Abortion proponent Jeannie wrote a fascinating piece at Abortion Witness this week. The title, “Talking about the Babies: Saying ‘Things We Cannot Say.'” An excerpt:

This past year, when the reports emerged of the conditions in the Philadelphia abortion clinic run by Dr. Kermit Gosnell, pro-choice activists tended to focus on Gosnell’s record….

At one point in an on-line discussion among pro-choice activists and abortion providers, one of our colleagues asked us to consider why we were not discussing the babies. In addition to the women, several infants were born alive in Gosnell’s clinic when their mothers’ abortions did not go as planned and then were killed. In at least one case, one of Gosnell’s employees reports, a baby born during an abortion-procedure-gone-wrong lay on a counter moving and breathing for almost 20 minutes before someone severed its spine and killed it. Why, our activist friend asked us, weren’t we talking about the dead babies?

The short answer is that it is hard for abortion providers and activists to talk about babies in the context of abortion. We all know that an unborn child dies in each abortion. And the majority of abortion care workers accept responsibility for our roles in these deaths. We have, for various reasons, determined for ourselves that having a part in these deaths is an important—and ethical—thing for us to do. At the same time, we realize that while our work brings us in direct contact with death on a regular basis, the majority of people (even those who identify as “pro-choice”) are uncomfortable talking about death. Add to this the way abortion-rights opponents have long invoked death to condemn abortion, and you have a perfect recipe for silencing people….

Women have always known that pregnancy means a baby and abortion means the baby will die. When women care enough about the lives of their children—born and unborn—and about their own lives to make that decision, we owe them the respect and support that honesty conveys.

I’m not sure all aborting mothers know they are killing a baby. Abortion proponents have put so much misinformation out there.

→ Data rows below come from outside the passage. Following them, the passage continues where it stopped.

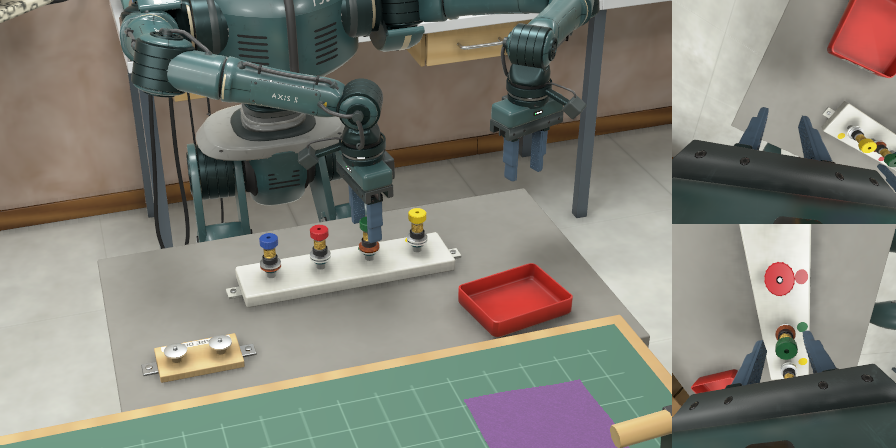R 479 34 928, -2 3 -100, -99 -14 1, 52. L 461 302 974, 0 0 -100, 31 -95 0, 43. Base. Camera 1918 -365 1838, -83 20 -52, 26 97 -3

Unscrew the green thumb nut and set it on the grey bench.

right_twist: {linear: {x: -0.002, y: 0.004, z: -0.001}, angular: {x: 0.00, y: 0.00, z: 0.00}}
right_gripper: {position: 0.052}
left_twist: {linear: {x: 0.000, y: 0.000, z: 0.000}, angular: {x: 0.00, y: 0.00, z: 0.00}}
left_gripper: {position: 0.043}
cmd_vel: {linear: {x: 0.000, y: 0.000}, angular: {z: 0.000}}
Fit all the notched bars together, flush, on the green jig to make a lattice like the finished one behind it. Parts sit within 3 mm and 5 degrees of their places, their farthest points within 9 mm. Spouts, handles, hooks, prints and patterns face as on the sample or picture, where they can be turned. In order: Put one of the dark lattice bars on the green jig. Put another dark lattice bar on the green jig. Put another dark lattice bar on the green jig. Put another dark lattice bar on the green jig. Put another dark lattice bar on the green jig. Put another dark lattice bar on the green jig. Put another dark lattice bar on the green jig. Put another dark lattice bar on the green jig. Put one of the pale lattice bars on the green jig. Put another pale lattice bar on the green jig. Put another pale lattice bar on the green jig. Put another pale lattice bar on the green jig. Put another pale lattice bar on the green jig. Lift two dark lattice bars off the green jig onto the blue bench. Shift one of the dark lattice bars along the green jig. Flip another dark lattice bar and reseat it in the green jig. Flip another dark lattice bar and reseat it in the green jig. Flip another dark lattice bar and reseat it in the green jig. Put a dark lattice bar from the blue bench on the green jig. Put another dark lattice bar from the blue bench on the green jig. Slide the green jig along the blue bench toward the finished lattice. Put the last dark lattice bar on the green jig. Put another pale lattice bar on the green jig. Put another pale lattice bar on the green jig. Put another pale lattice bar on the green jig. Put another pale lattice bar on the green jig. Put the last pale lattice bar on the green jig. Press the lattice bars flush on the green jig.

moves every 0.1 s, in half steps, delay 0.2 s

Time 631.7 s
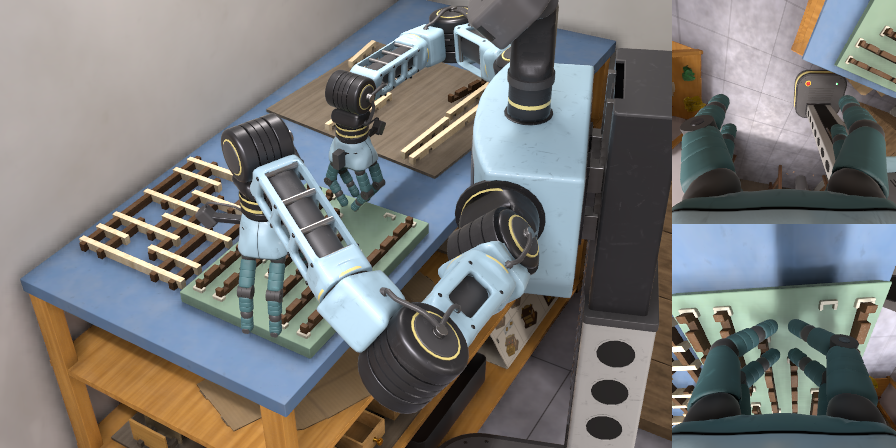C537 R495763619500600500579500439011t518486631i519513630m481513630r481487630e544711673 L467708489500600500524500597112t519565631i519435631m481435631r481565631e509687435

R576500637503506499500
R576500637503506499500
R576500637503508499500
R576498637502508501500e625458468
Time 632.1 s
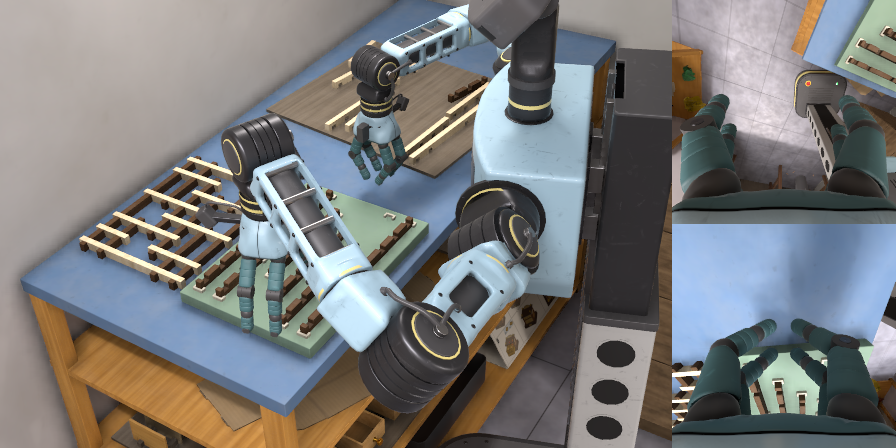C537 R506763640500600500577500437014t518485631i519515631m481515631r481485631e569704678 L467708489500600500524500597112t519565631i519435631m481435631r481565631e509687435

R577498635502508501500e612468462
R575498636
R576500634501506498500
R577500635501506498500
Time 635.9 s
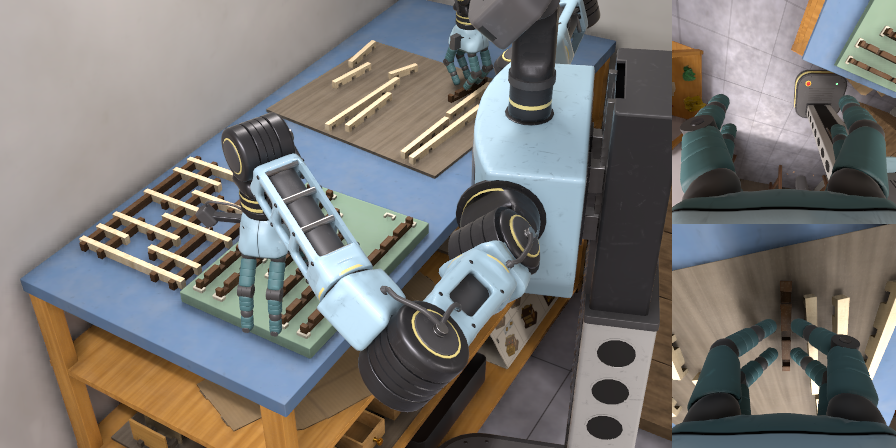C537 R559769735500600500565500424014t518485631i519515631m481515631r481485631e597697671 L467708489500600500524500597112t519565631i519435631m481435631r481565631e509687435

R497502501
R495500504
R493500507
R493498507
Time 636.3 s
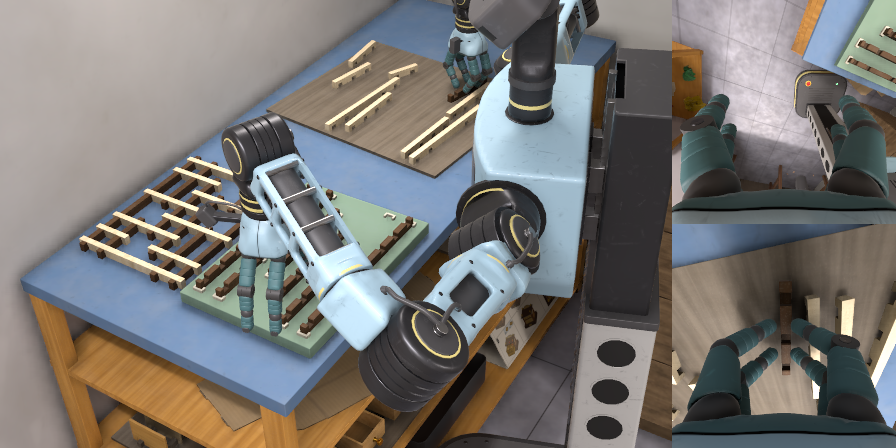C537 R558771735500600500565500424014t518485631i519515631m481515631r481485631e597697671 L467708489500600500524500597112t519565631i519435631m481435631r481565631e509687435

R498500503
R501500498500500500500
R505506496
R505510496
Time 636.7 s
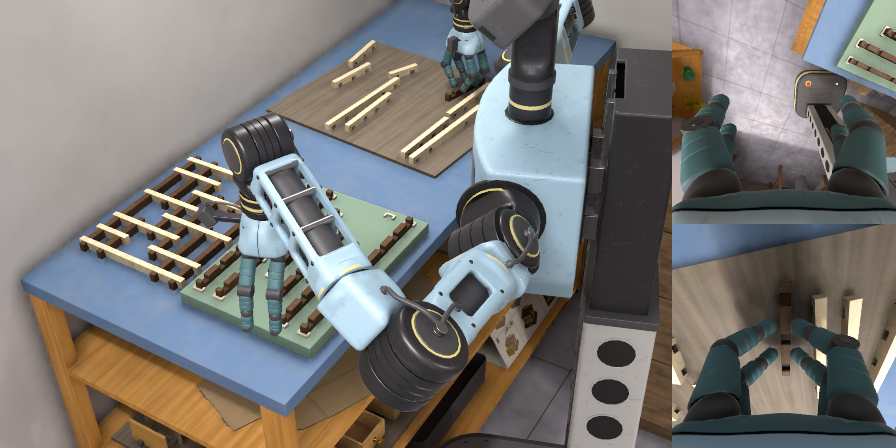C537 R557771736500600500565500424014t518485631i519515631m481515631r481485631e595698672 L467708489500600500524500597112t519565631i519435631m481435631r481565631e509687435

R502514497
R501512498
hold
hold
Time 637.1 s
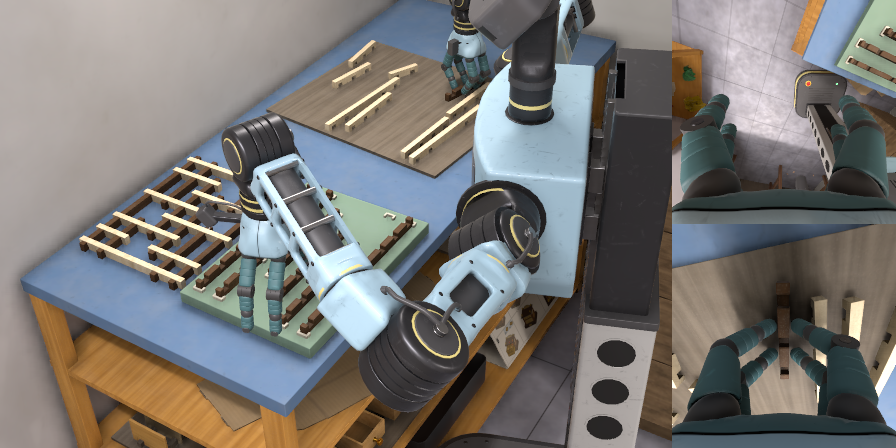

But at any rate, if  in a clinic setting abortion staff and doctors agree with abortion-minded mothers who do confess aloud they think they are killing their baby, will this negatively impact the abortion rate? Will mothers walk out? Or will they just talk things through, continuing to justify what they’re doing, and carry on with the abortion? Here’s how Jeannie wrote she would respond in such an instance:

“OK. Let’s talk about how you are going to cope with knowing that you have killed your baby. What do you believe happens to us when we die?” From this point, the woman and I could have an honest conversation about how she understood her abortion decision within the context of her own life circumstances, beliefs, and ethics.

If abortion workers acknowledge the elephant in the room, will doing so diminish its signficance?